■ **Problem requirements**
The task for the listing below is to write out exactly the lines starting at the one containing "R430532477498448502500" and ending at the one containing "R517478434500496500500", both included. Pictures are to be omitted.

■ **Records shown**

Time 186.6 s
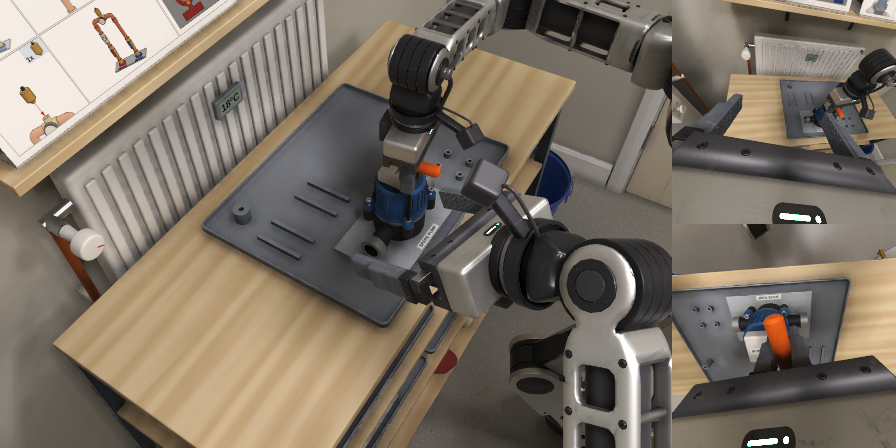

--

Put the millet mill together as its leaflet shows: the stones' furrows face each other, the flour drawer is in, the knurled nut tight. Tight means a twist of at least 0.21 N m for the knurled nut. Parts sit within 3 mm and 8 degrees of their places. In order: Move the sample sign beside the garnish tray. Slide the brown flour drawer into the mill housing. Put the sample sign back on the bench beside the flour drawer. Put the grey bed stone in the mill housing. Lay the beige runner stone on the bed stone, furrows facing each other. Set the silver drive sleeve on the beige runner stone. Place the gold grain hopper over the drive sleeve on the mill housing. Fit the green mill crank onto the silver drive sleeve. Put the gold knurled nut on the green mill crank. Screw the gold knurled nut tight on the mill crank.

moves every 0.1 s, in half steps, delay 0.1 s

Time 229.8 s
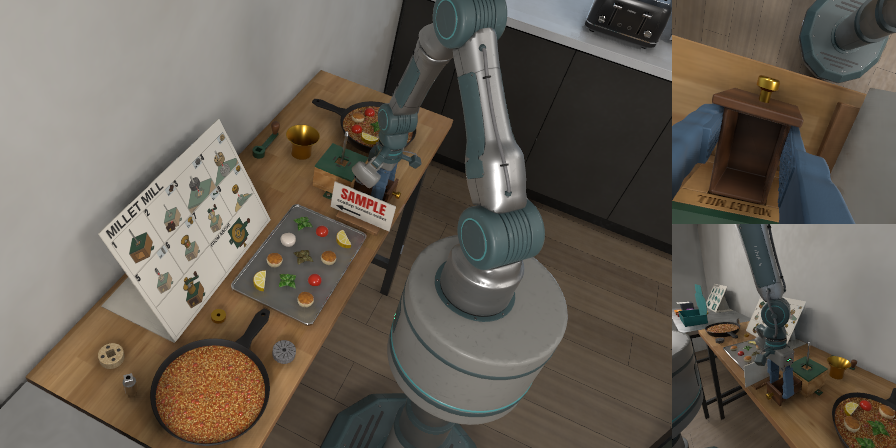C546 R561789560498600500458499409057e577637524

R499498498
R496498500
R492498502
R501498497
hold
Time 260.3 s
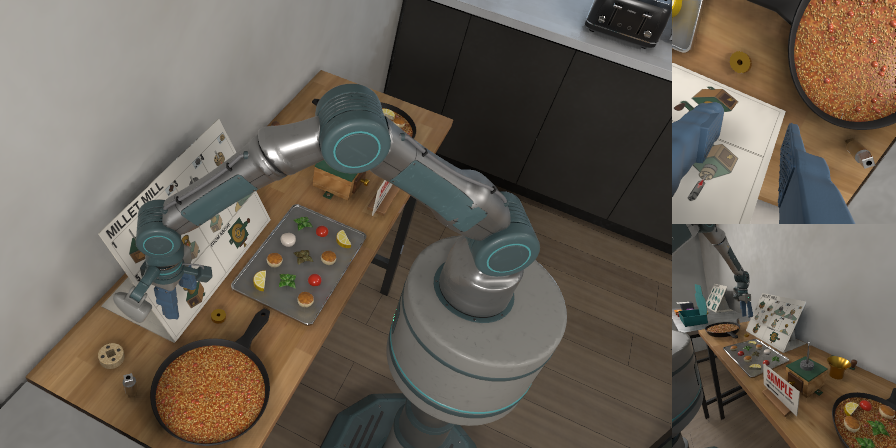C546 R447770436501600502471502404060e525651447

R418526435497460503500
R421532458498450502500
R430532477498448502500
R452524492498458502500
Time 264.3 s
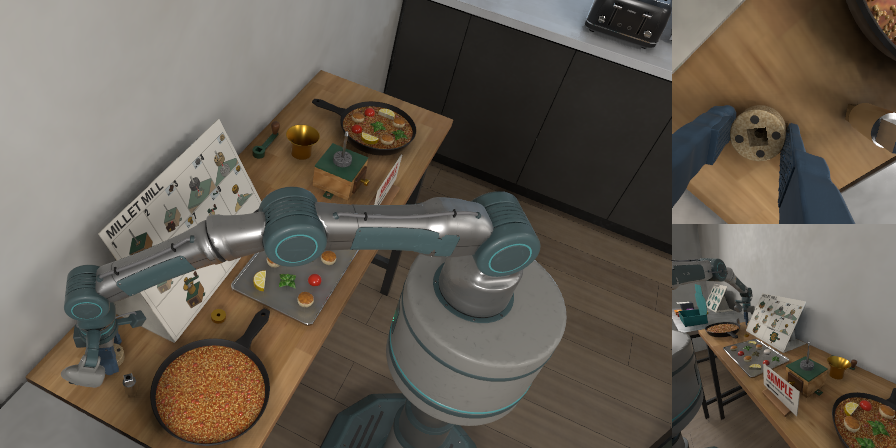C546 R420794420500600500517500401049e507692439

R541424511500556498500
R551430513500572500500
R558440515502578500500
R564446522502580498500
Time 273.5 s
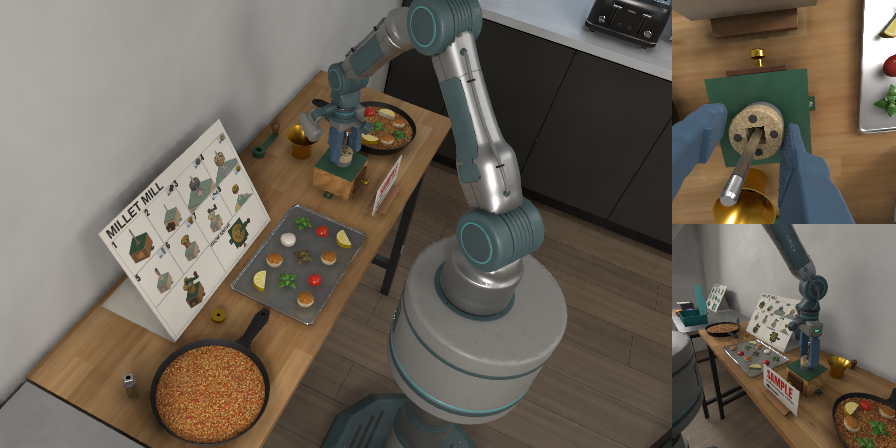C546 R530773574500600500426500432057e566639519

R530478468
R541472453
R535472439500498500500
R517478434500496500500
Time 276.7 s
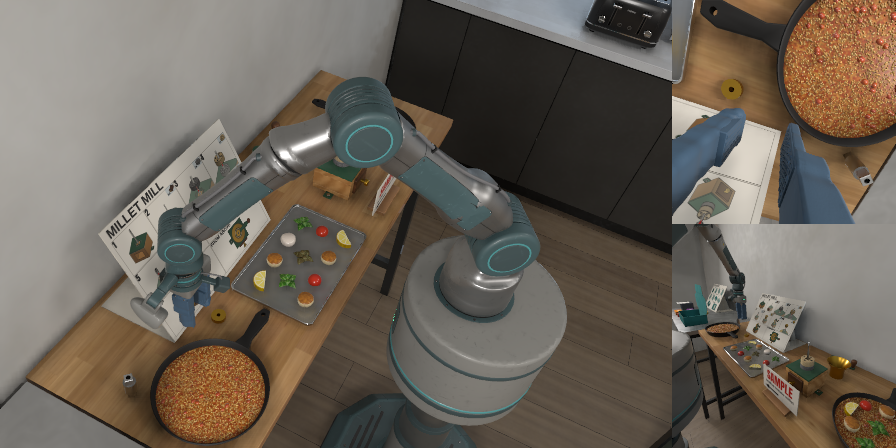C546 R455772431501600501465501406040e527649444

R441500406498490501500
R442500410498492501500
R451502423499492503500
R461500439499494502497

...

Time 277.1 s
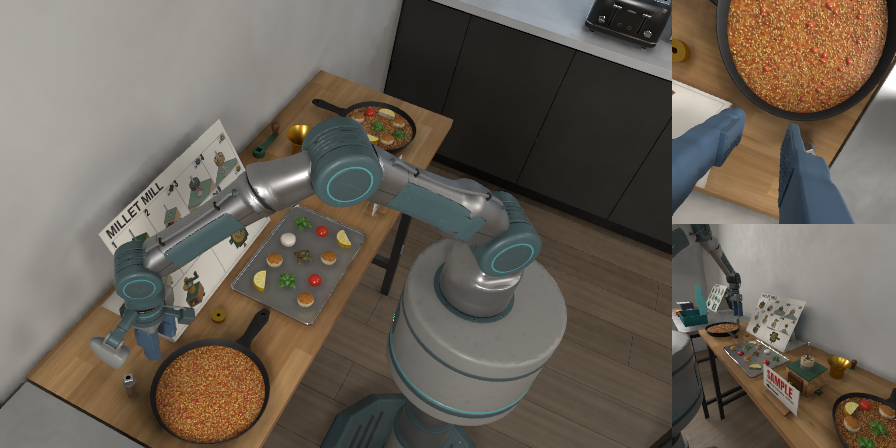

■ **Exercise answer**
R430532477498448502500
R452524492498458502500
Time 264.3 s
C546 R420794420500600500517500401049e507692439

R541424511500556498500
R551430513500572500500
R558440515502578500500
R564446522502580498500
Time 273.5 s
C546 R530773574500600500426500432057e566639519

R530478468
R541472453
R535472439500498500500
R517478434500496500500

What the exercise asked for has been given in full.